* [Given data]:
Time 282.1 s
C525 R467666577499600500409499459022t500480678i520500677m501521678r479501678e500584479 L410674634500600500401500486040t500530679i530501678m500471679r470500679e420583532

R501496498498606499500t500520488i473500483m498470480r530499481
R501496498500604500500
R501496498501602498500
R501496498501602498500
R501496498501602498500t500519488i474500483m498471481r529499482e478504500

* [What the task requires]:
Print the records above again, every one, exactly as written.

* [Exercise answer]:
Time 282.1 s
C525 R467666577499600500409499459022t500480678i520500677m501521678r479501678e500584479 L410674634500600500401500486040t500530679i530501678m500471679r470500679e420583532

R501496498498606499500t500520488i473500483m498470480r530499481
R501496498500604500500
R501496498501602498500
R501496498501602498500
R501496498501602498500t500519488i474500483m498471481r529499482e478504500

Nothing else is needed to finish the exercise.